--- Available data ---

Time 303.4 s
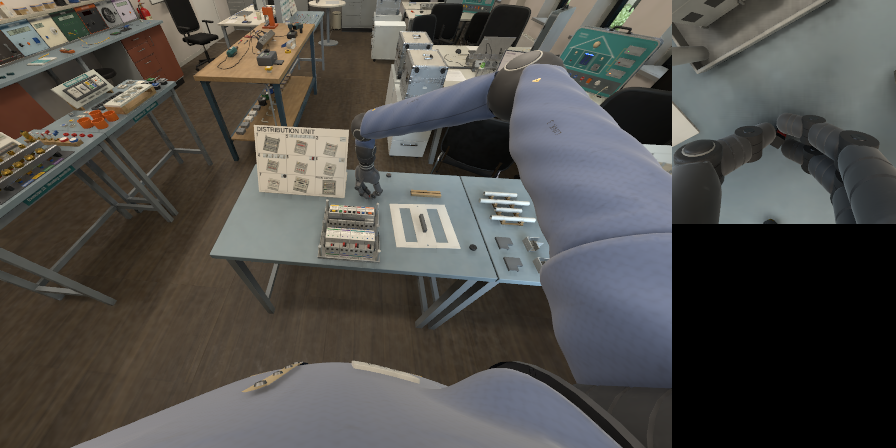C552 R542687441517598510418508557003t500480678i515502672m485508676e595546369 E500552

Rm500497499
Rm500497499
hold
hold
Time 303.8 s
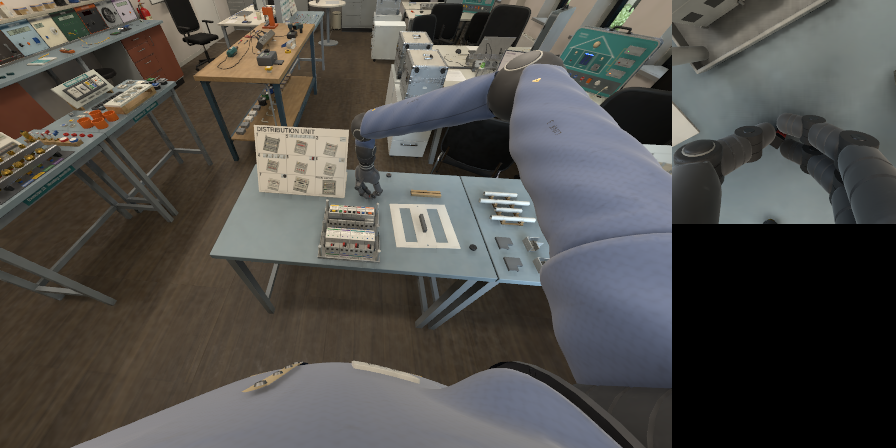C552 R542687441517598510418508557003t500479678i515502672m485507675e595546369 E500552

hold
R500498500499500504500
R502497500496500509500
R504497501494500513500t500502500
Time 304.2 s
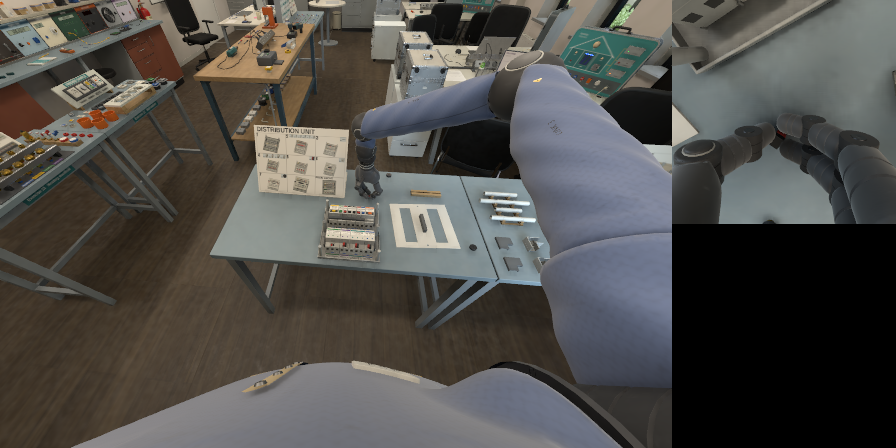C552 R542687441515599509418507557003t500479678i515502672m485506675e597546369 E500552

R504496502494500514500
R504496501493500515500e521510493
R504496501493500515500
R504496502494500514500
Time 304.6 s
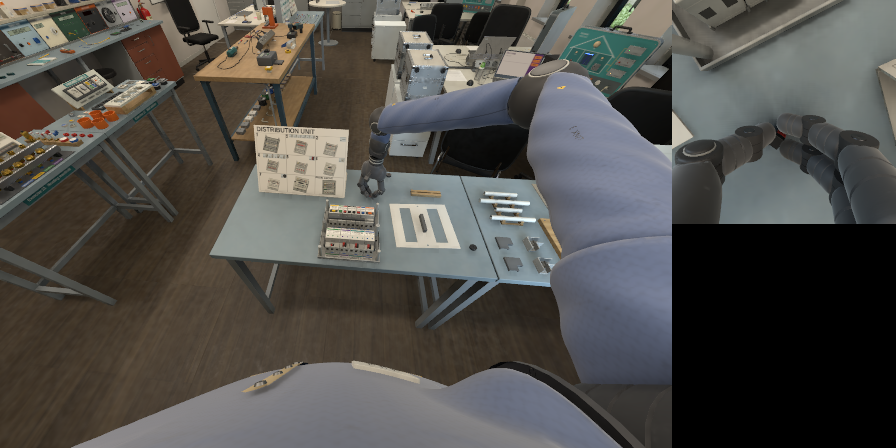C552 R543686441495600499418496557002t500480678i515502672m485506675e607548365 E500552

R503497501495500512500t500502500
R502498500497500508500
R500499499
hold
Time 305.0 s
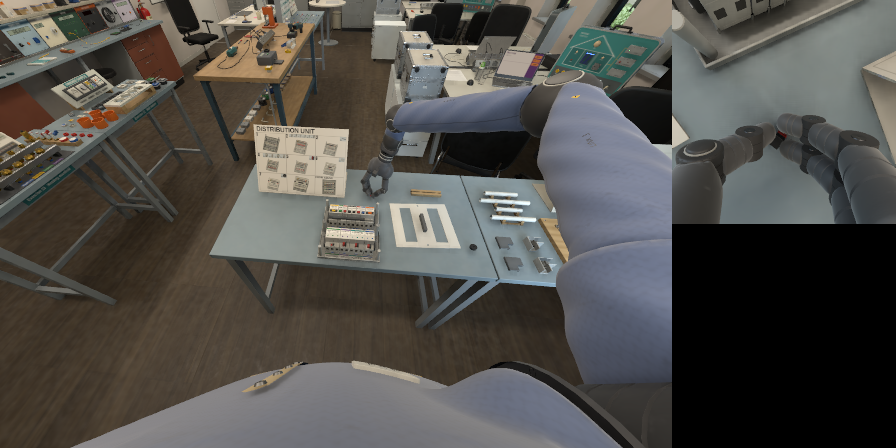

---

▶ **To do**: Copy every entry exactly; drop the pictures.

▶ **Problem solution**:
Time 303.4 s
C552 R542687441517598510418508557003t500480678i515502672m485508676e595546369 E500552

Rm500497499
Rm500497499
hold
hold
Time 303.8 s
C552 R542687441517598510418508557003t500479678i515502672m485507675e595546369 E500552

hold
R500498500499500504500
R502497500496500509500
R504497501494500513500t500502500
Time 304.2 s
C552 R542687441515599509418507557003t500479678i515502672m485506675e597546369 E500552

R504496502494500514500
R504496501493500515500e521510493
R504496501493500515500
R504496502494500514500
Time 304.6 s
C552 R543686441495600499418496557002t500480678i515502672m485506675e607548365 E500552

R503497501495500512500t500502500
R502498500497500508500
R500499499
hold
Time 305.0 s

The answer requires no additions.